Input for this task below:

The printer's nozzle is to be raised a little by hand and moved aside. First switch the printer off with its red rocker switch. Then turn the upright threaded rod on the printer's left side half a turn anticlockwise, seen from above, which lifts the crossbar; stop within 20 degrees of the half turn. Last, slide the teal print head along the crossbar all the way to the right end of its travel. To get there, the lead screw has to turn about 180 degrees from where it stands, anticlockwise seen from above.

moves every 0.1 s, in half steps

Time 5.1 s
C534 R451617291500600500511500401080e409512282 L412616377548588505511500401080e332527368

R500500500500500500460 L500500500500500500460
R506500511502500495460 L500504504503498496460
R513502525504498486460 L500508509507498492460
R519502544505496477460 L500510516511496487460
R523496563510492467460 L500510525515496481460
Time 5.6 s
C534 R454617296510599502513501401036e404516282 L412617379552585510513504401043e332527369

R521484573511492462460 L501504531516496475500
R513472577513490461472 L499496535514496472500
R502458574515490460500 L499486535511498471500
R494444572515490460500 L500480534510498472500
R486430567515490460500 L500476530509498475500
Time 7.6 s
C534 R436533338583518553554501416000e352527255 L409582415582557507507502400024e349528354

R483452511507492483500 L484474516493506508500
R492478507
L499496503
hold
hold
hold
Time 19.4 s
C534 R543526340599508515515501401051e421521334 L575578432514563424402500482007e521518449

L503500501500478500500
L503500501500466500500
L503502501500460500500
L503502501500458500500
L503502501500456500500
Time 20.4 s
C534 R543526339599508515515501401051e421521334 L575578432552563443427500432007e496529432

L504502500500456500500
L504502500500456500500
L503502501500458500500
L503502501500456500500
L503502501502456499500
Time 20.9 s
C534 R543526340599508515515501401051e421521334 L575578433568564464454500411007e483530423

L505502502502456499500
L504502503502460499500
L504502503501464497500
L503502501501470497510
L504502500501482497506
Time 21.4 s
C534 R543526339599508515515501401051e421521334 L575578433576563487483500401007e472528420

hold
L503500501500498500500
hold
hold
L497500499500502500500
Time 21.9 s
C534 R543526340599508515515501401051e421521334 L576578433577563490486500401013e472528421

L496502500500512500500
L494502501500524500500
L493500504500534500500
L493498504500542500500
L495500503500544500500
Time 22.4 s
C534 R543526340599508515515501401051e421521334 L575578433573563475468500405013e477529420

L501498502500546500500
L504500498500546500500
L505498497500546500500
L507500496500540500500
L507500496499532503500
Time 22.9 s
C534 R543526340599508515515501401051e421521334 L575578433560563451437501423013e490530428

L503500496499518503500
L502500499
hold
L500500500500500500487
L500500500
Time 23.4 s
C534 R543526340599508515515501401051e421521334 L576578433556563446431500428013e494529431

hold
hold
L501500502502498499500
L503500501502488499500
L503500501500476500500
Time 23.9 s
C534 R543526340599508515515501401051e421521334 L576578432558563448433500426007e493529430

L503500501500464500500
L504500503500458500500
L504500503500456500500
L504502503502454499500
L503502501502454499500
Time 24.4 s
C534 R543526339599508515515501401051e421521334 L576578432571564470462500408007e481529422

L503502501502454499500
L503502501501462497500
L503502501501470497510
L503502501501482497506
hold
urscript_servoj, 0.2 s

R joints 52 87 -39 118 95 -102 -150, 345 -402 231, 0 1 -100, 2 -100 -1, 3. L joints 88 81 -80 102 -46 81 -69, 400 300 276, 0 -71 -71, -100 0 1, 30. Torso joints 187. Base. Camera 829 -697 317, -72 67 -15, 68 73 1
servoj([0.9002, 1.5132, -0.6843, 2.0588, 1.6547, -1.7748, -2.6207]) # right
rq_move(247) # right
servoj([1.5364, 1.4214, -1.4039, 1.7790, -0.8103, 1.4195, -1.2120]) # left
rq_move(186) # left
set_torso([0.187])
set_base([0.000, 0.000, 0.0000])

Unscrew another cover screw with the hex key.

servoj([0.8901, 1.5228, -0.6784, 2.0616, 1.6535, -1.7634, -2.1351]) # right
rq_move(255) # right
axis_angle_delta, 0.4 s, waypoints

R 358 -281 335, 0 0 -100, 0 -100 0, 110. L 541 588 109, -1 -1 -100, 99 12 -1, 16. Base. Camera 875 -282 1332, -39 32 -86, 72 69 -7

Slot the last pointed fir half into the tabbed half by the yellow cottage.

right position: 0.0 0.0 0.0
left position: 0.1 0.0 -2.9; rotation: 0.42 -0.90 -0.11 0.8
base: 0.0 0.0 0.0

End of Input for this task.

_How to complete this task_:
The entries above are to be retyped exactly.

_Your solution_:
The printer's nozzle is to be raised a little by hand and moved aside. First switch the printer off with its red rocker switch. Then turn the upright threaded rod on the printer's left side half a turn anticlockwise, seen from above, which lifts the crossbar; stop within 20 degrees of the half turn. Last, slide the teal print head along the crossbar all the way to the right end of its travel. To get there, the lead screw has to turn about 180 degrees from where it stands, anticlockwise seen from above.

moves every 0.1 s, in half steps

Time 5.1 s
C534 R451617291500600500511500401080e409512282 L412616377548588505511500401080e332527368

R500500500500500500460 L500500500500500500460
R506500511502500495460 L500504504503498496460
R513502525504498486460 L500508509507498492460
R519502544505496477460 L500510516511496487460
R523496563510492467460 L500510525515496481460
Time 5.6 s
C534 R454617296510599502513501401036e404516282 L412617379552585510513504401043e332527369

R521484573511492462460 L501504531516496475500
R513472577513490461472 L499496535514496472500
R502458574515490460500 L499486535511498471500
R494444572515490460500 L500480534510498472500
R486430567515490460500 L500476530509498475500
Time 7.6 s
C534 R436533338583518553554501416000e352527255 L409582415582557507507502400024e349528354

R483452511507492483500 L484474516493506508500
R492478507
L499496503
hold
hold
hold
Time 19.4 s
C534 R543526340599508515515501401051e421521334 L575578432514563424402500482007e521518449

L503500501500478500500
L503500501500466500500
L503502501500460500500
L503502501500458500500
L503502501500456500500
Time 20.4 s
C534 R543526339599508515515501401051e421521334 L575578432552563443427500432007e496529432

L504502500500456500500
L504502500500456500500
L503502501500458500500
L503502501500456500500
L503502501502456499500
Time 20.9 s
C534 R543526340599508515515501401051e421521334 L575578433568564464454500411007e483530423

L505502502502456499500
L504502503502460499500
L504502503501464497500
L503502501501470497510
L504502500501482497506
Time 21.4 s
C534 R543526339599508515515501401051e421521334 L575578433576563487483500401007e472528420

hold
L503500501500498500500
hold
hold
L497500499500502500500
Time 21.9 s
C534 R543526340599508515515501401051e421521334 L576578433577563490486500401013e472528421

L496502500500512500500
L494502501500524500500
L493500504500534500500
L493498504500542500500
L495500503500544500500
Time 22.4 s
C534 R543526340599508515515501401051e421521334 L575578433573563475468500405013e477529420

L501498502500546500500
L504500498500546500500
L505498497500546500500
L507500496500540500500
L507500496499532503500
Time 22.9 s
C534 R543526340599508515515501401051e421521334 L575578433560563451437501423013e490530428

L503500496499518503500
L502500499
hold
L500500500500500500487
L500500500
Time 23.4 s
C534 R543526340599508515515501401051e421521334 L576578433556563446431500428013e494529431

hold
hold
L501500502502498499500
L503500501502488499500
L503500501500476500500
Time 23.9 s
C534 R543526340599508515515501401051e421521334 L576578432558563448433500426007e493529430

L503500501500464500500
L504500503500458500500
L504500503500456500500
L504502503502454499500
L503502501502454499500
Time 24.4 s
C534 R543526339599508515515501401051e421521334 L576578432571564470462500408007e481529422

L503502501502454499500
L503502501501462497500
L503502501501470497510
L503502501501482497506
hold
urscript_servoj, 0.2 s

R joints 52 87 -39 118 95 -102 -150, 345 -402 231, 0 1 -100, 2 -100 -1, 3. L joints 88 81 -80 102 -46 81 -69, 400 300 276, 0 -71 -71, -100 0 1, 30. Torso joints 187. Base. Camera 829 -697 317, -72 67 -15, 68 73 1
servoj([0.9002, 1.5132, -0.6843, 2.0588, 1.6547, -1.7748, -2.6207]) # right
rq_move(247) # right
servoj([1.5364, 1.4214, -1.4039, 1.7790, -0.8103, 1.4195, -1.2120]) # left
rq_move(186) # left
set_torso([0.187])
set_base([0.000, 0.000, 0.0000])

Unscrew another cover screw with the hex key.

servoj([0.8901, 1.5228, -0.6784, 2.0616, 1.6535, -1.7634, -2.1351]) # right
rq_move(255) # right
axis_angle_delta, 0.4 s, waypoints

R 358 -281 335, 0 0 -100, 0 -100 0, 110. L 541 588 109, -1 -1 -100, 99 12 -1, 16. Base. Camera 875 -282 1332, -39 32 -86, 72 69 -7

Slot the last pointed fir half into the tabbed half by the yellow cottage.

right position: 0.0 0.0 0.0
left position: 0.1 0.0 -2.9; rotation: 0.42 -0.90 -0.11 0.8
base: 0.0 0.0 0.0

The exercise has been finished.